Bom, com todas estas ideias e pensamentos pairando em minha cabeça, senti o ímpeto de compartilhá-los com vocês, contudo adiei, até que me deparei com a seguinte frase naquele popular microblog febre da contemporaneidade: "Eu queria, como a grande maioria, estar triste pq amanhã volto ao trabalho, mas estou triste pq não tem trabalho pra ir..."
Essas palavras tocaram profundamente a minha alma... Parece que a gente só se dá conta de como a vida é injusta quando se defronta com este tipo de comentário, mas quantos são os que no dia de amanhã terão apenas mais um dia de "folga", aqueles cuja vida é um suceder contínuo de "feriados"?
Fico p*** da vida quando recebo correntes de e-mails nojentas falando mal dos programas sociais, e da assistência social como um todo. Aqueles que criticam e chacoteiam tais medidas não conhecem a realidade dos que não tem sequer uma colher de farinha para se alimentar, não receberam educação nem oportunidades de viver outra vida. Certamente não sabem como é morar em um cômodo de 4m², nem imaginam como é viver sem qualquer tipo de renda e ainda assim seguir a vida, ter esperança, acreditar em dias melhores.
Trabalhar com a política de assistência social tem proporcionado um grande aprendizado para mim, pois nosso objetivo vai além do concreto, do benefício eventual ou emergencial, dos programas de transferência de renda, temos de trabalhar com dores, esperanças, angústias e perspectivas, com PESSOAS e não apenas com situações-problema. Enfim, é complexo e desafiador (quem sabe outro dia compartilho mais sobre isso com vocês).
Hoje o que eu queria era lembrar das inúmeras crianças que tiveram este dia como mais um dia de suas vidas, sem presentes, sem direitos respeitados, sem consumo. Lembrar de seus pais, trabalhadores ou desempregados crônicos, que simplesmente se esforçam para viver a vida, por mais dura e sacrificante que ela seja.
Sou de opinião que todos gostam, desejam e querem consumir, mas infelizmente nem todos tem possibilidades de fazê-lo. Não pensem que encaro os "vulnerabilizados socialmente" como vítimas ou pobrezinhos, não! Nem acredito que todos os que pedem realmente necessitam. Acredito que os maiores necessitados não reclamam assistência, simplesmente se resignam à sua condição e (sobre)vivem mediante suas dores e desgraças particulares.

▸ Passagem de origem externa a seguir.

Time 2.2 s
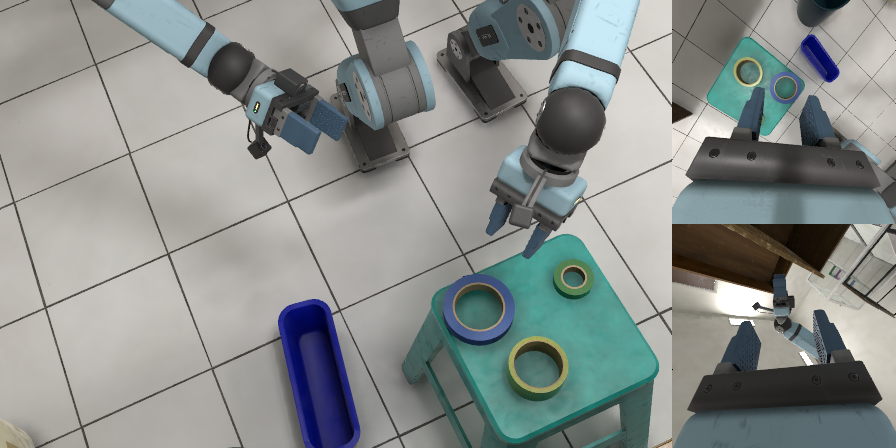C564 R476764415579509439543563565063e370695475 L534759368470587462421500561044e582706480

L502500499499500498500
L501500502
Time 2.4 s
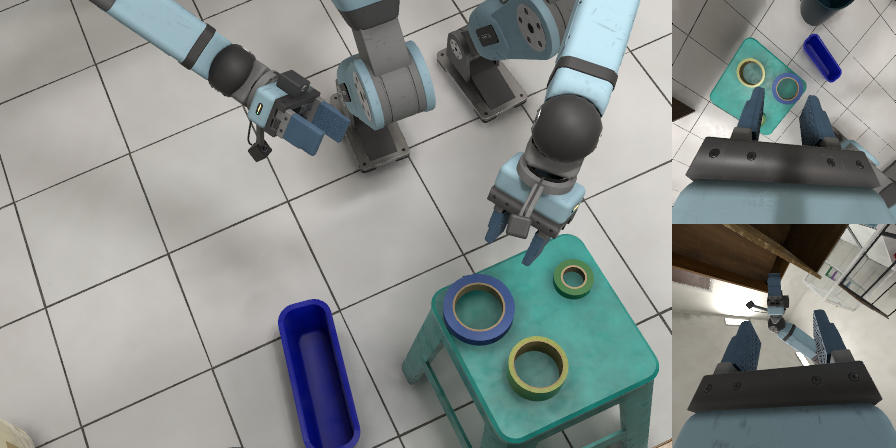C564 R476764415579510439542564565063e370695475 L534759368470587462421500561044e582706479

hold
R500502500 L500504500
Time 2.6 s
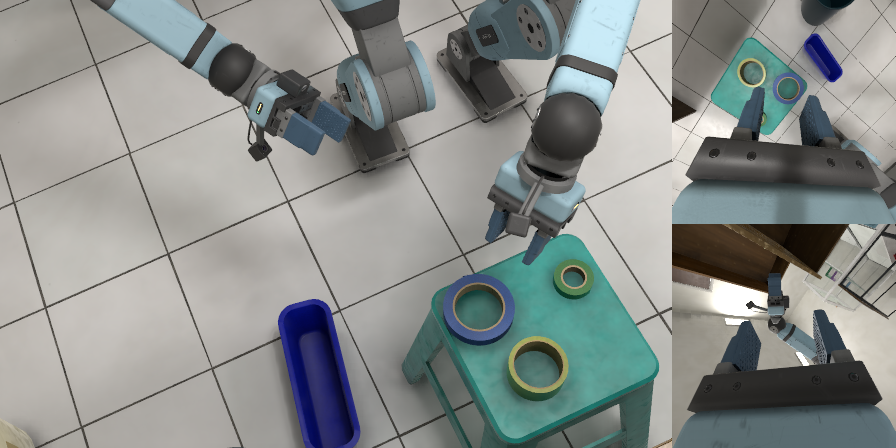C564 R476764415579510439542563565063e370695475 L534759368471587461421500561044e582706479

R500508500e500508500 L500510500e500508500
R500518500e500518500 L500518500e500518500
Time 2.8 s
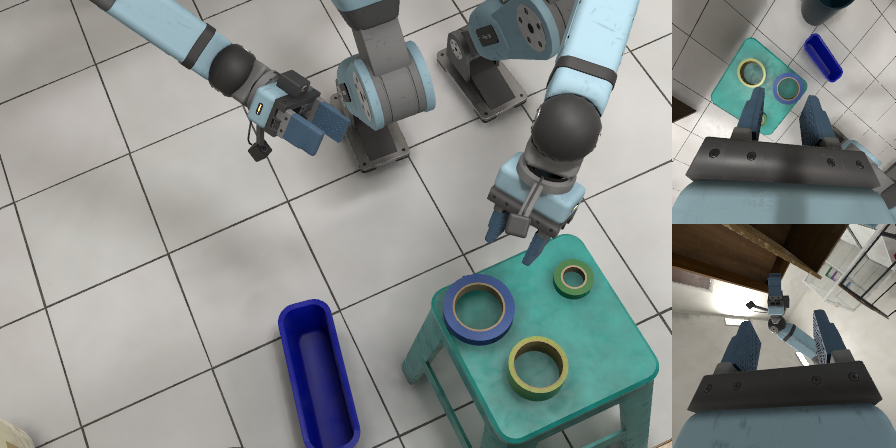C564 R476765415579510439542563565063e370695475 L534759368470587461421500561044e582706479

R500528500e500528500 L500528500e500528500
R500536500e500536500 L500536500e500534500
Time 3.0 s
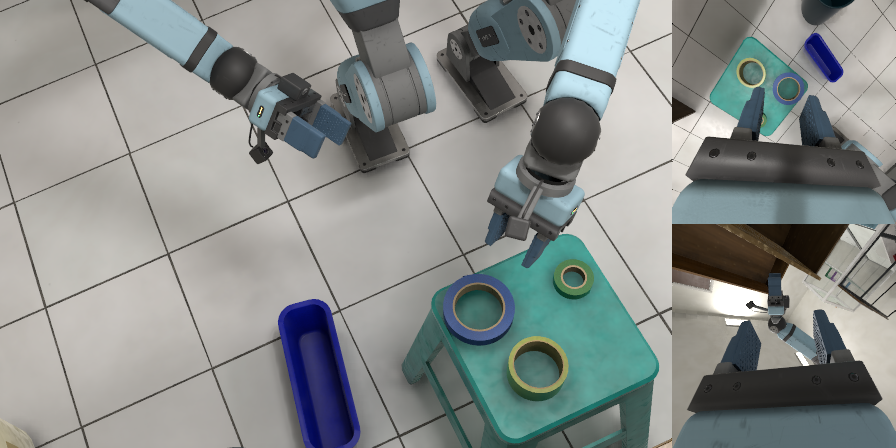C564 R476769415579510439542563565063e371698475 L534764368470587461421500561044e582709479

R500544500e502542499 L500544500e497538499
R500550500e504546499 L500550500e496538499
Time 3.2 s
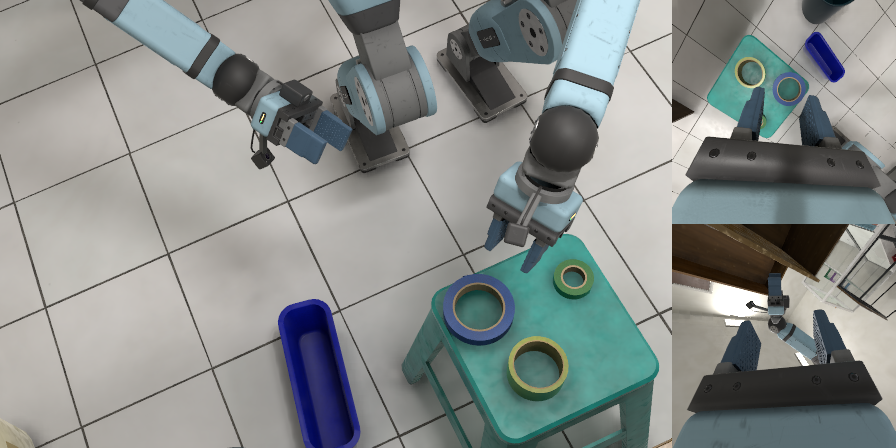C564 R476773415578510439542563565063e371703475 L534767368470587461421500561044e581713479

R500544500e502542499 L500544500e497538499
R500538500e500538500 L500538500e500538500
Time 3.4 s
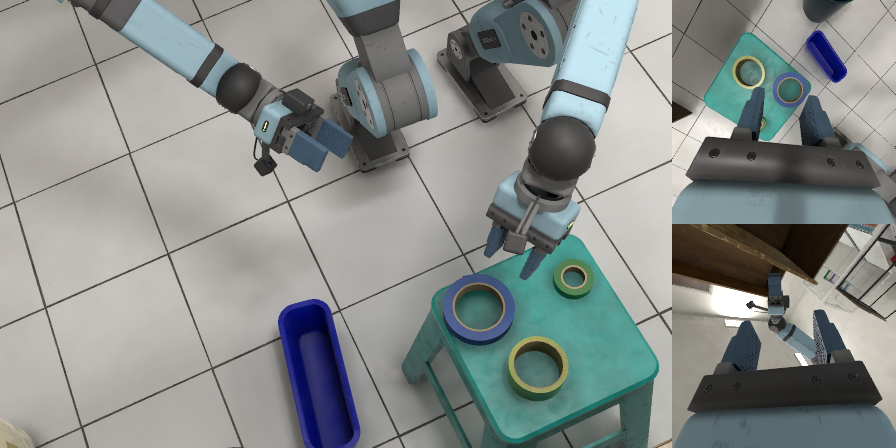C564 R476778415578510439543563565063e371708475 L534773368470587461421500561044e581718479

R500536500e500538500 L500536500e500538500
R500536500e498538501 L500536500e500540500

Inúmeros sãos os cientistas sociais que apreendem a questão da pobreza como consequência direta do capitalismo, sim é verdade. Mas constatar esta relação de causa e efeito não vai solucionar nada. Pensar em um novo modelo de economia, de consumo, de produção, de política não tem alterado muito a história do nosso país e do nosso mundinho globalizado.
Enquanto nós permanecermos alheios à estas questões, isolados no conforto do nosso universo particular e das nossas teorias que não explicam nada, sinceramente as coisas não se alterarão. Sinto falta da efervescência dos movimentos sociais, da união das pessoas em prol de um objetivo nobre, das massas reunidades lutando por direitos de uma coletividade. Sabe, sinto falta da movimentação que os livros de História me mostravam quando se falava da ditadura militar brasileira... E vejo claramente, como escreveu Belchior, que "ainda somos os mesmos e vivemos como nossos pais". Resta saber, até quando?

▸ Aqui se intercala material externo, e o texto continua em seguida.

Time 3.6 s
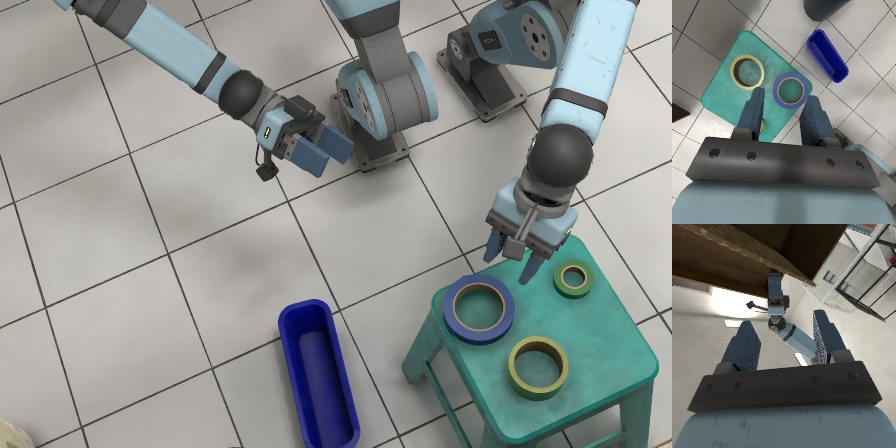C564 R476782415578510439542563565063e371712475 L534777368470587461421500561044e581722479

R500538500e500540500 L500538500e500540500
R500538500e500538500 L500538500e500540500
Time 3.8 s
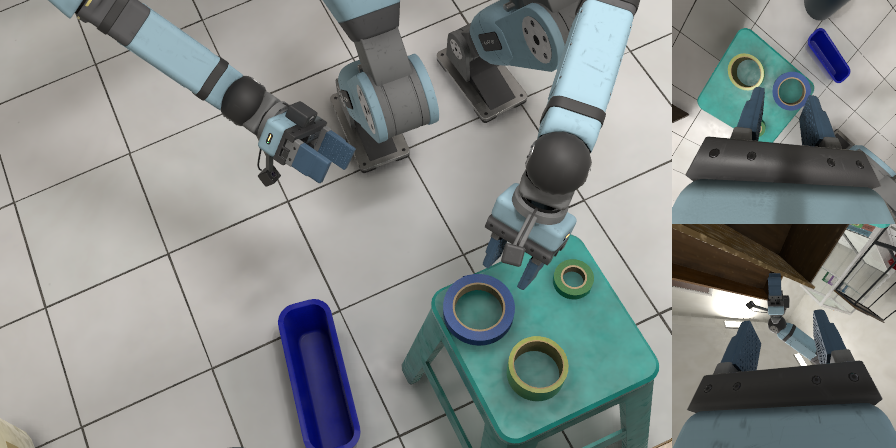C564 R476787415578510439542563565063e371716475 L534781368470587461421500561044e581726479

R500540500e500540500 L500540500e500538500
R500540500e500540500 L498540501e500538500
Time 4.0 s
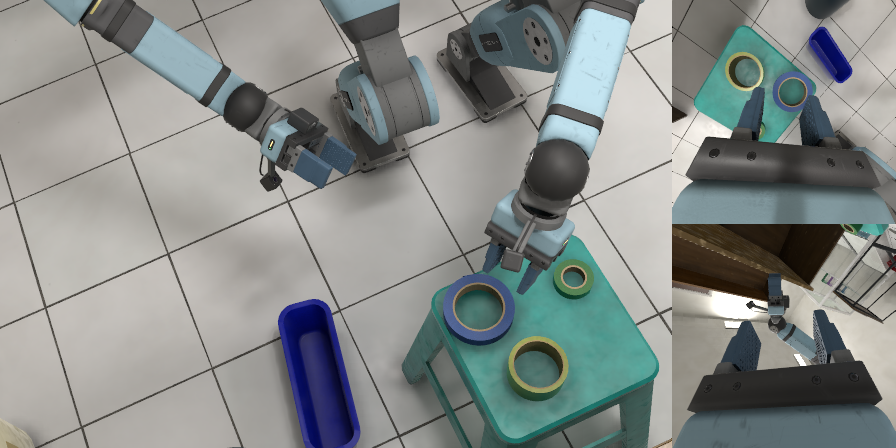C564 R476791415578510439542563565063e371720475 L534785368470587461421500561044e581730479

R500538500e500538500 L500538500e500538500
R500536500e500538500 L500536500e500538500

Eu pergunto primeiramente para mim, até quando vou me isolar do mundo, vou me refugiar no virtual, vou me manter em cima do muro, vou esperar o tempo passar e não fazer nada? Até quando vou enterrar meus talentos e me esquivar de fazer a diferença? Não sei vocês, mas eu, como cantou Michael Jackson, "I'm starting with the man in the mirror" (Eu quero começar com o homem no espelho). Pois sei que enquanto eu não me decidir a fazer algo nada será feito, claro que não vou fazer grande coisa, mas como disse Gandhi: "Qualquer coisa que você faça será insignificante, mas é muito importante que você faça".
Acredito nisso e sei que há muito a ser feito, por menor que seja nossa ação, podemos sim fazer a diferença contra todo o horror que está instalado. Sim, certamente não vou mudar o mundo, mas se eu conseguir mudar a mim mesma frente a tudo isso que está instalado, creio que já valeu a pena.